Search code examples
python-3.xtensorflowmachine-learningkerasadam

How do we have access to the effective learning rate of Adam [Tensorflow]?


I am interested in the effective learning rate of Adam. We know that Adam is roughly formed by a initial/constant learning rate divided by tthe sum of the past gradients of the loss (see here for details). The matter of the question is that it has an adaptive contribution which acts on a constant initial learning rate.

Starting from the optimizer definition:

my_optimizer = tf.keras.optimizers.Adam(initial_learning_rate, beta_1 = my_beta_1, beta_2 = my_beta_2)

using the following lines we can easily print the constant part of the Adam learning rate.

  • my_optimizer.learning_rate

  • my_optimizer.lr

  • keras.backend.get_value(my_optimizer.lr)

  • my_optimizer._decayed_lr(tf.float32)

Or we can modify the learning rate value through:

keras.backend.set_value(my_optimizer.lr, my_new_learning_rate) 

These expressions work well with fixed learning rate optimizers like the stochastic gradient descent.

There is this question in which zihaozhihao proposed to directly calculate the value of the learning rate using the definition of Adam. I was looking for an easier way, just like the expressions mentioned above since, as I said in the question title, I want to both to print and to modify the effective learning rate.

My question is: what is the tensorflow function which gives you the access to the value of the effective learning rate of Adam?

Printing because I want to monitor and modifying because I want to add constraints to its variations since Adam can sometimes be unstable (due to the fact it is adaptive).


Solution

  • It appears it's not possible in the current implementation.

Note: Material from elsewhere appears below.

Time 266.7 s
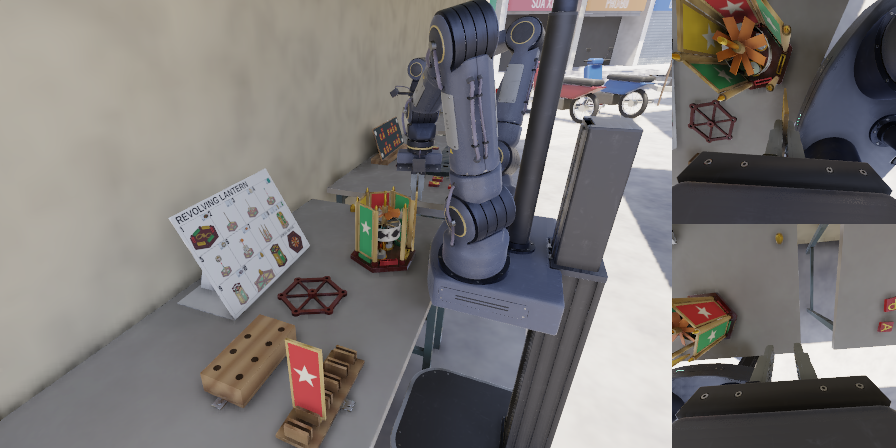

    See, tf.keras.optimizers.Adam is implemented using OptimizerV2 interface, with the main computation apparently happening in the _resource_apply_dense and _resource_apply_sparse functions. The first function relies on C++ implementations such as ResourceApplyAdam::Compile, and the second is written in Tensorflow. Crucially, both functions both compute the effective learning rate and perform the gradient step, so there's no place where one could alter the return values.

    For example, see C++ implementation for dense variables:

    xla::XlaOp alpha = lr * xla::Sqrt(one - beta2_power) / (one - beta1_power);
    auto m_t = m + (grad - m) * (one - beta1);
    v = v + (xla::Square(grad) - v) * (one - beta2);
    if (use_nesterov_) {
      var = var - alpha * (m_t * beta1 + (one - beta1) * grad) /
                      (xla::Sqrt(v) + epsilon);
    } else {
      var = var - m_t * alpha / (xla::Sqrt(v) + epsilon);
    }
    

    There's no "compute effective learning rate" function calls anywhere, it's not even stored in any variables.

    Therefore your best bet is to reimplement the optimizer (maybe by forking the original code), and adding the feature you're interested by yourself.